Görüşler

Mobilitenin Geleceği 

Geleceğin otomotiv ve ulaşım sektörü, araçları kimin kullandığına ve araç sahipliğine bağlı olarak şekillenecek. Sürücüsüz ve paylaşılan araçlarla yapılan birim ulaşım maliyeti, sürücülü ve bireysel sahipliğe dayalı araçlarla yapılan ulaşım maliyetine oranla neredeyse %70 daha az olacak.
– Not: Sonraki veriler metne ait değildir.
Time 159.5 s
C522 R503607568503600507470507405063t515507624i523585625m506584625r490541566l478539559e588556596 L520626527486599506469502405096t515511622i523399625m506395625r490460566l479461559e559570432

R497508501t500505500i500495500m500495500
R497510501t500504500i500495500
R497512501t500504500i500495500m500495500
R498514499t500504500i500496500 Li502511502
Ulaşım teknolojileri ve sosyal eğilimlerin etkisiyle, otomotiv ve ulaşım sektörünün yüzyıllardır süregelen mevcut sistemi bir dönüşümün eşiğinde. Bu değişimin kapsamı ve şiddeti tam olarak öngörülemese de, sektörü etkileyen güçler endüstrinin mevcut yapısını, iş modellerini, rekabet ortamını, sektörde değerin nasıl yaratıldığını ve müşteri değer önerilerini etkileyebilecek potansiyele sahip. Geleceğin ulaşım sistemlerine yönelik iki farklı öngörü hâkim:

1.      Sektör içi bakış açısına göre (insider vew) sektörün bugünkü varlıklarında ve temel yapısında önemli bir değişiklik olmayacak ve mevcut sistem lineer olarak gelişecek. Bu anlayışa göre, tıpkı günümüzde olduğu gibi araçlar özel sahiplik anlayışının önemli bir parçası olmaya devam edecek ve insanlar tarafından kontrol edilecek.

2.      Gelecekteki sistemi daha radikal ve dönüştürücü bir bakış açısıyla tanımlayan diğer anlayışa göre ise (distruptive view), talebe göre erişilebilen sürücüsüz araçlar tamamen farklı bir mobilite deneyimi ile yepyeni bir ekosistem oluşturacak. Google, Uber, Apple gibi şirketlerin katalizör görevi gördüğü bu bakış açısı, kazaların ve trafik yoğunluğunun azalması, enerji talebinin ve ulaşım maliyetlerinin düşmesi, altyapıların kullanımla orantılı olarak ücretlendirilmesi, çok modelli ulaşım ile park alanlarının ortadan kalkması gibi gelişmeleri de beraberinde getirecek.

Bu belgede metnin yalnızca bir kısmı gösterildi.